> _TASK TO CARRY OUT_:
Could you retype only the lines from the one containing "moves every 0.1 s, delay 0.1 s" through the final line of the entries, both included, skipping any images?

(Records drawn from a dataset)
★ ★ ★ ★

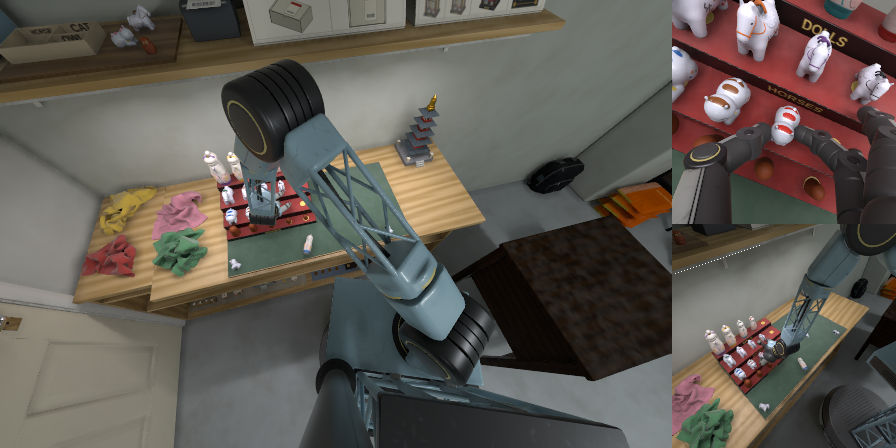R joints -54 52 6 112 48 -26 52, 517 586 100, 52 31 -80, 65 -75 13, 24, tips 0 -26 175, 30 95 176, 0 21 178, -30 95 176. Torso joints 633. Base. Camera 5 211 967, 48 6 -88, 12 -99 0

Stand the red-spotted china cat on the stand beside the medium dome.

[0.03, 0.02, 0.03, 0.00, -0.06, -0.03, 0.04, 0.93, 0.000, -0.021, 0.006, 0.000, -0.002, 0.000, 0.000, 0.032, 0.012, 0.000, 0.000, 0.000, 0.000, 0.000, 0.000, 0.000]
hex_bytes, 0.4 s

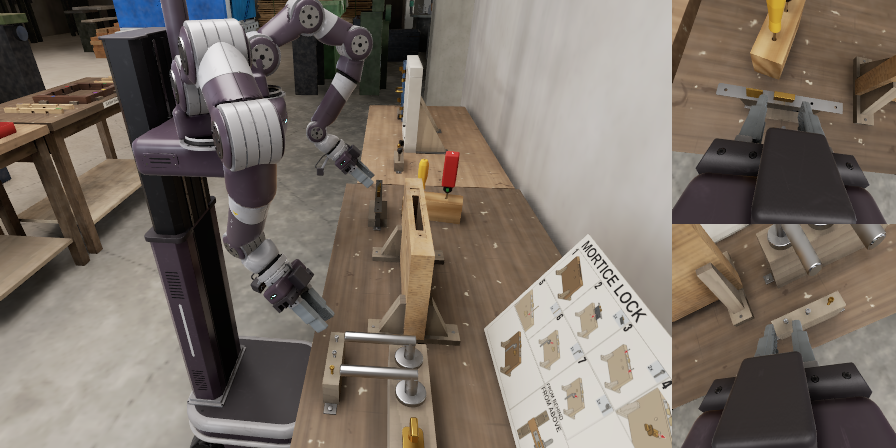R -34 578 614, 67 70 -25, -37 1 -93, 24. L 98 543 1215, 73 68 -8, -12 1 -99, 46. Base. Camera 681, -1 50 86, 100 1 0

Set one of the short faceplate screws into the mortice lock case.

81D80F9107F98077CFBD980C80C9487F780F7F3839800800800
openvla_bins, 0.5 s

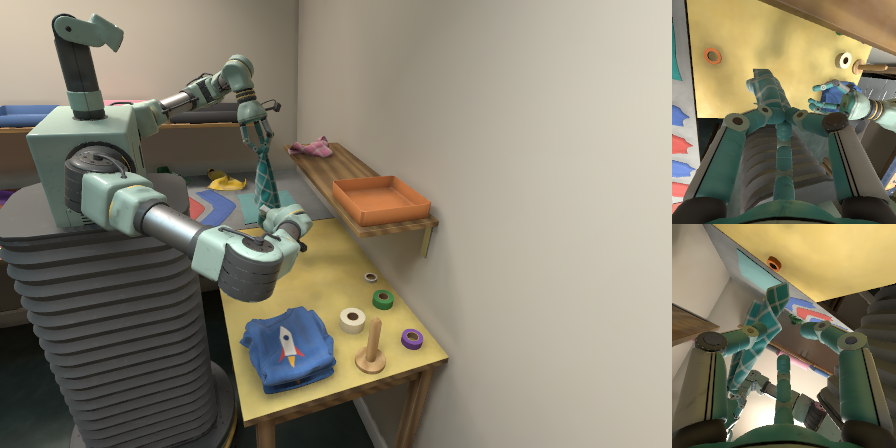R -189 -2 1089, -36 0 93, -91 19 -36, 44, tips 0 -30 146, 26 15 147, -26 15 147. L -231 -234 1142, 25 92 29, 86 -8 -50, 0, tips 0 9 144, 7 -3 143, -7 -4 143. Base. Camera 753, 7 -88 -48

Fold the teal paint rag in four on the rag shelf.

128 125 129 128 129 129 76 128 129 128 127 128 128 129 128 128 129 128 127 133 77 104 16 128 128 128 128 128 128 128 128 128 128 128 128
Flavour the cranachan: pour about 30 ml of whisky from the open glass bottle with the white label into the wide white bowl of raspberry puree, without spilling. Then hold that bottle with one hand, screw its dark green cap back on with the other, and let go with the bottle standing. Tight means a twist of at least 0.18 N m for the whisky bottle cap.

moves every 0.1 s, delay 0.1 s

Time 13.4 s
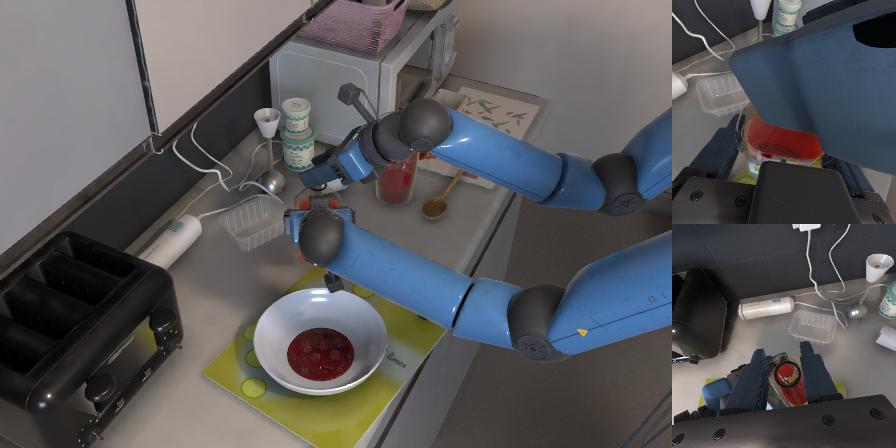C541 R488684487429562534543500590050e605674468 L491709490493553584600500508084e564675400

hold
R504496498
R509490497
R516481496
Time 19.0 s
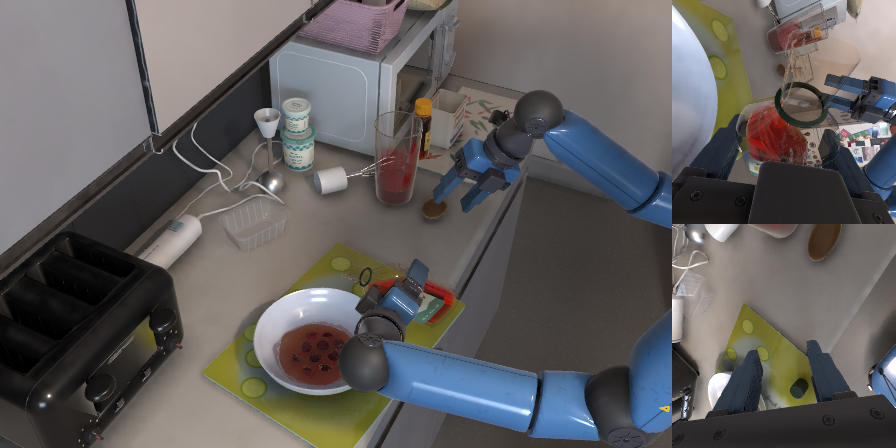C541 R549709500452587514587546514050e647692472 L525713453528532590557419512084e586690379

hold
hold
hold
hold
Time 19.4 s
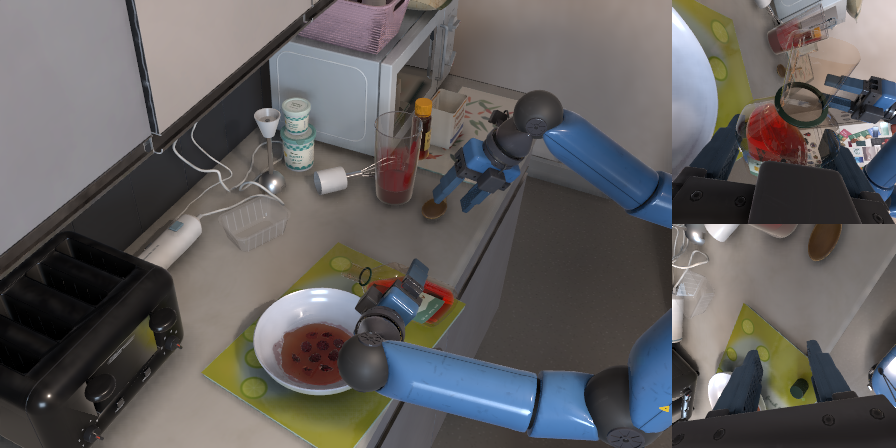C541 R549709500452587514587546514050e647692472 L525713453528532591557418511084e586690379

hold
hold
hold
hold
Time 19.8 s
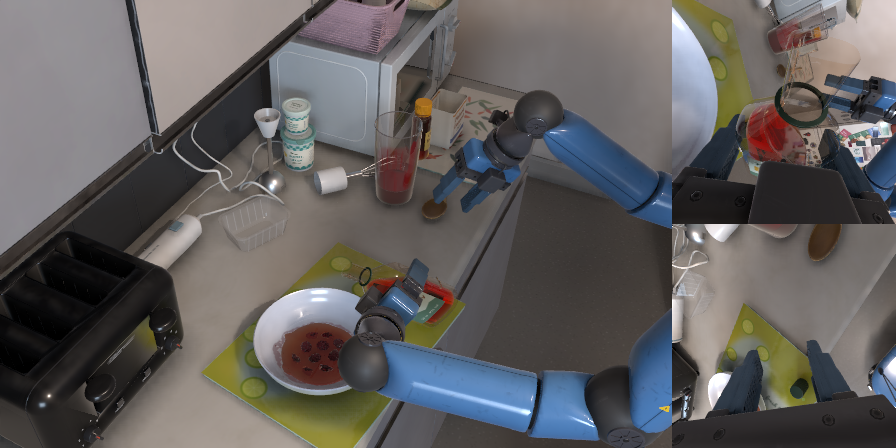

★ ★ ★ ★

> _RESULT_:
moves every 0.1 s, delay 0.1 s

Time 13.4 s
C541 R488684487429562534543500590050e605674468 L491709490493553584600500508084e564675400

hold
R504496498
R509490497
R516481496
Time 19.0 s
C541 R549709500452587514587546514050e647692472 L525713453528532590557419512084e586690379

hold
hold
hold
hold
Time 19.4 s
C541 R549709500452587514587546514050e647692472 L525713453528532591557418511084e586690379

hold
hold
hold
hold
Time 19.8 s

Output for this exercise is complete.